Ana dedemin vasiyetleri hala kulaklarımda çınlıyor, çünkü öldüğü gün Lise ikinci sınıftaydım:

"Aman çocuklar Araplara güvenmeyin. Aman ha, Arap’a arkanızı dönmeyin. Arapla dostluk kurmayın, Arap’tan Türklere dost olmaz. Onların Peygambere de yararları olmamış, kendilerine de. Sakın ha, bir araya gelip de birlikte işbirliğine soyunmayın."
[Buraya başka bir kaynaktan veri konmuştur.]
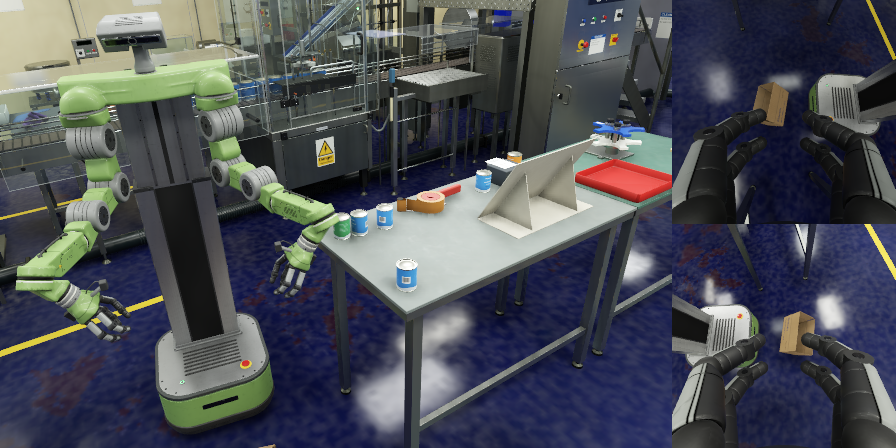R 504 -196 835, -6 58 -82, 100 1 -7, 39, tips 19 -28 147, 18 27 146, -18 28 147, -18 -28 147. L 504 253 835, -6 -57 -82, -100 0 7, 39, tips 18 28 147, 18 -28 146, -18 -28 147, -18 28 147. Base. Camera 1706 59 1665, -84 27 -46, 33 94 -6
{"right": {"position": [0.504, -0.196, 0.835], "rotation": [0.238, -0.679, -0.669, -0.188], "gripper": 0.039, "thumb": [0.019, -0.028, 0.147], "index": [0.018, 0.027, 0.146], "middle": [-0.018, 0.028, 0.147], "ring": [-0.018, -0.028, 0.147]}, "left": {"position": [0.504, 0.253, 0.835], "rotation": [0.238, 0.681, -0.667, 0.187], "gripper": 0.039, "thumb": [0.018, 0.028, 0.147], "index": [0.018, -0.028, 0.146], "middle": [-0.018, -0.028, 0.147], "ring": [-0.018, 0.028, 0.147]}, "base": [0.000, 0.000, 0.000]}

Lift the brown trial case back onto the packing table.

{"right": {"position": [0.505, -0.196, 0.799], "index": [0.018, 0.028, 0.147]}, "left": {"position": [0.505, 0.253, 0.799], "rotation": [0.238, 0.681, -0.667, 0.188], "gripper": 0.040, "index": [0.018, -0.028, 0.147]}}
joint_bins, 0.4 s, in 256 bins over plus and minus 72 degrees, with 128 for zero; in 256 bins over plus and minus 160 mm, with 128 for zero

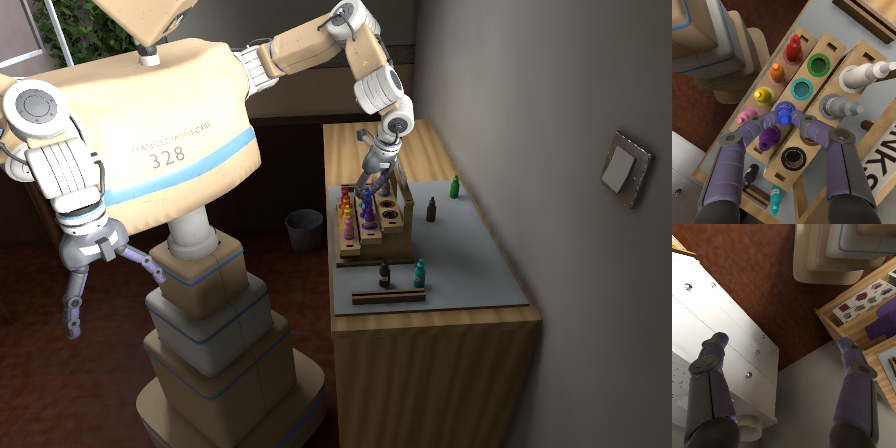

Atatürk’ün 1934’te Hariciye Bakanlığı mensuplarına hitap ederken söylediklerini de burada bir iki kez nakletmiştim. 90 yaşlarındaki Hariciye mensubu Bilal Şimşir anlatmıştı:

" Memleketi ilgilendiren her meseleyi masaya taşıyın. Muhatabınızı masadan kaldırmadan mutlaka masada çözüm sağlayın.

Kuzey komşunuzla (SSCB-yani Rusya) asla kavgaya girmeyin. Bir meseleniz olursa, mutlaka masaya çekiniz ve müzakere ile sona erdirmeye çalışınız.

Bizim din kardeşlerimiz, diyerek, Ortadoğu ülkeleri ile, özellikle Arap ülkeleri ile işbirliğine girmeyin. Oraya girerseniz bir daha çıkamazsanız."

Ulusal dış siyasetin temelinde yatan gerçekler bunlar.

Peki, şu anda bu gerçeklerin uygulandığına inanıyor musunuz?

Ne diyordu Atatürk’ün Cumhuriyeti?

"Yurtta barış, dünyada barış" dememiş miydi?

Şu anda barış içinde olduğumuz bir komşumuz var mı?

Dost olduğumuz bir ülke var mı?

Suriye’nin iç savaşı bizi neden ilgilendirdi de, bugün sınır illerimiz bir yana Başkent Ankara, İstanbul, İzmir, Akdeniz illeri ve hatta Çanakkale ve Edirne Suriyelilerle doldu?

Bir de şu var; Kurtarıcı irade ve kurucular, Laik ve Demokratik Parlamenter Sistem kurdu da ne diye bunu yetersiz sayıyorlar?

Başkanlık sistemi sırf Saray görüntüsünün hakimiyeti anlamına gelmiyor mu?

Niçin kendi huzur ve güvenliğimizi tehlikeye sokuyoruz?

Neden millet olmak yerine ümmet görüntüsü ve dini yönetim özlemi için çabalıyorlar?

Neden, neden, neden?

Ne istiyorlar bu güzel ülkeden ve Büyük Türk Milleti’nden?